Also, I don't really have data to back this up, but my strong impression is that almost all of the energy that *is* being directed at improving undergrad math education is coming from ed-school types rather than math professors, and it's mostly directed at stuff like calculus rather than the proof-based math we're talking about here, which I think gets basically none of this sort of attention. And I'm not claiming that this has resulted in huge improvements to calculus classes!

Having said all that, David, I do think you might be extrapolating a bit too much from the experience you had in that analysis class at MIT. I'm certainly not defending your instructor, but I don't know that it's typical. For what it's worth, I took real analysis twice, once at the non-flagship-campus state school in my hometown, and once at the fancy-pants university where I did undergrad, and both times we definitely spent time early on constructing the reals. In the first class we did Dedekind cuts --- in fact using Rudin, which I agree is not a great textbook --- and in the second we did Cauchy sequences. Especially the second time around, I think the teacher did a very good job explaining that the point was to "fill in the gaps" in Q, which helped it not to feel like a weird symbol-pushing game from Mars.

I agree with every word of Plasma Messick's comment above. Your instructor definitely dropped the ball pretty badly, but I think if a student asked that question in a real analysis class today there's a decent chance they'd get an answer like Plasma Messick's. Depends on the instructor, of course, but it's basically exactly what I say to the students I work with in my tutoring practice.

I have to say that your description of mathematicians' personalities doesn't really sound like most mathematicians I know.

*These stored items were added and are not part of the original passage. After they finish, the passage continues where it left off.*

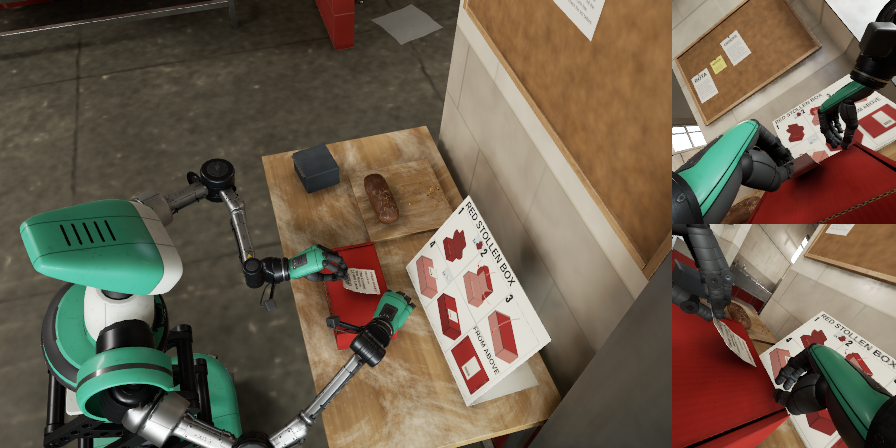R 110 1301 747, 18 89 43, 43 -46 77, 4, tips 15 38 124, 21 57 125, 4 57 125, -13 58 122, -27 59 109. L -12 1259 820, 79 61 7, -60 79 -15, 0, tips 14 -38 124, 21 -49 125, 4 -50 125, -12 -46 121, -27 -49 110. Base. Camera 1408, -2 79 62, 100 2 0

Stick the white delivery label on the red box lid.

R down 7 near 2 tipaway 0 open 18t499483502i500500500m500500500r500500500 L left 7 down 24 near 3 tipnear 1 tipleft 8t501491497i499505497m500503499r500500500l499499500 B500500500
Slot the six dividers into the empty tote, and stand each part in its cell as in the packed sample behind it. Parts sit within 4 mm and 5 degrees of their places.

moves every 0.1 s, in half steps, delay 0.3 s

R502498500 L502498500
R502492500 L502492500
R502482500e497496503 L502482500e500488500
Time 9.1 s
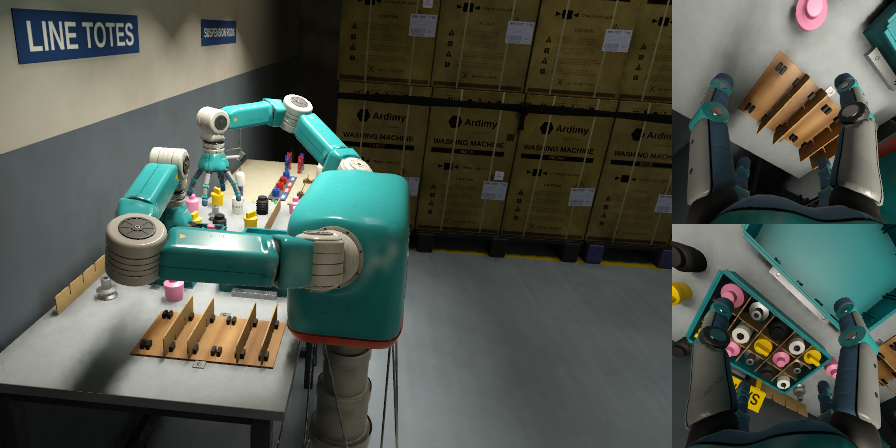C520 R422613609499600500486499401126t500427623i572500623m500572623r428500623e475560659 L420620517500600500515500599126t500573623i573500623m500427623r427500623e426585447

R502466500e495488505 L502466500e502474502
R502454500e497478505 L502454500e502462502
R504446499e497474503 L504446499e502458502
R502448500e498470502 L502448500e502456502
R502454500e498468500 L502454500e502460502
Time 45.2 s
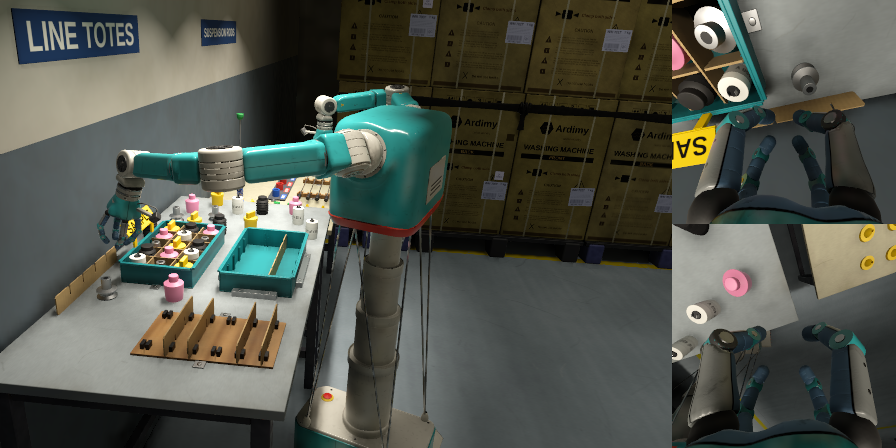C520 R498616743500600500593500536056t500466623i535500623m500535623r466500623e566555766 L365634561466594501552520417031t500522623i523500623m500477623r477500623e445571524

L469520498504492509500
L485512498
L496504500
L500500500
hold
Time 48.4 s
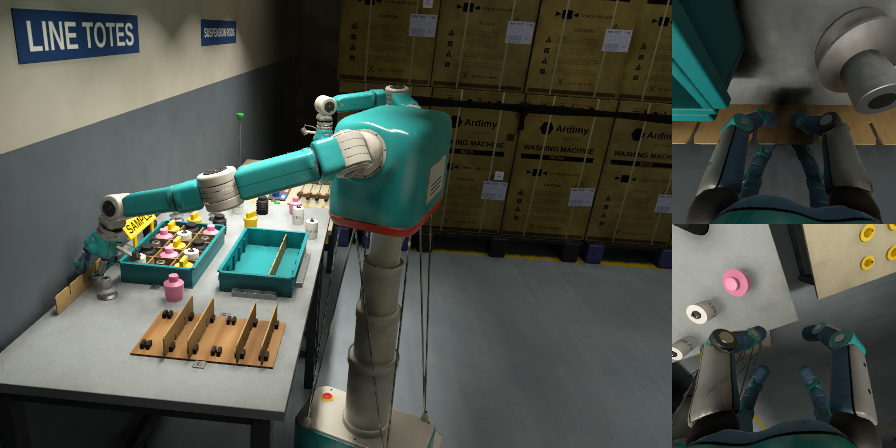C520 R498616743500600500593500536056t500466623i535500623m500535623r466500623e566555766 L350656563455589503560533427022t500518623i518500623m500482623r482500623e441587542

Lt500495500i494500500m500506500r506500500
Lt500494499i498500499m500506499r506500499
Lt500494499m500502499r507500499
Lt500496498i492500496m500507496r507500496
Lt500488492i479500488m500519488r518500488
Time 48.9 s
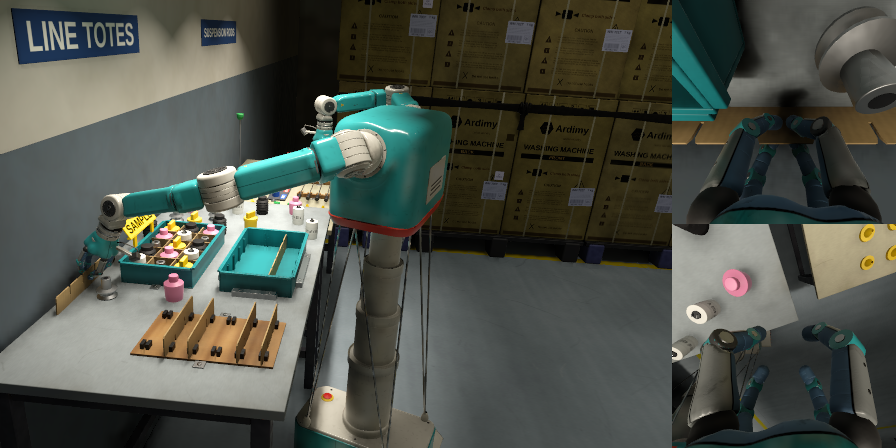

Maybe I got lucky and all my math friends are unusually inquisitive people, but a lot of us care plenty about foundational questions! (And I'd be pretty shocked if someone I knew managed to get a pure math Ph.D. without ever learning that the real numbers can be constructed using Dedekind cuts or Cauchy sequences.) Depending on the field they might not need to think about foundational issues every day to do their research, but most mathematicians I know are aware of them.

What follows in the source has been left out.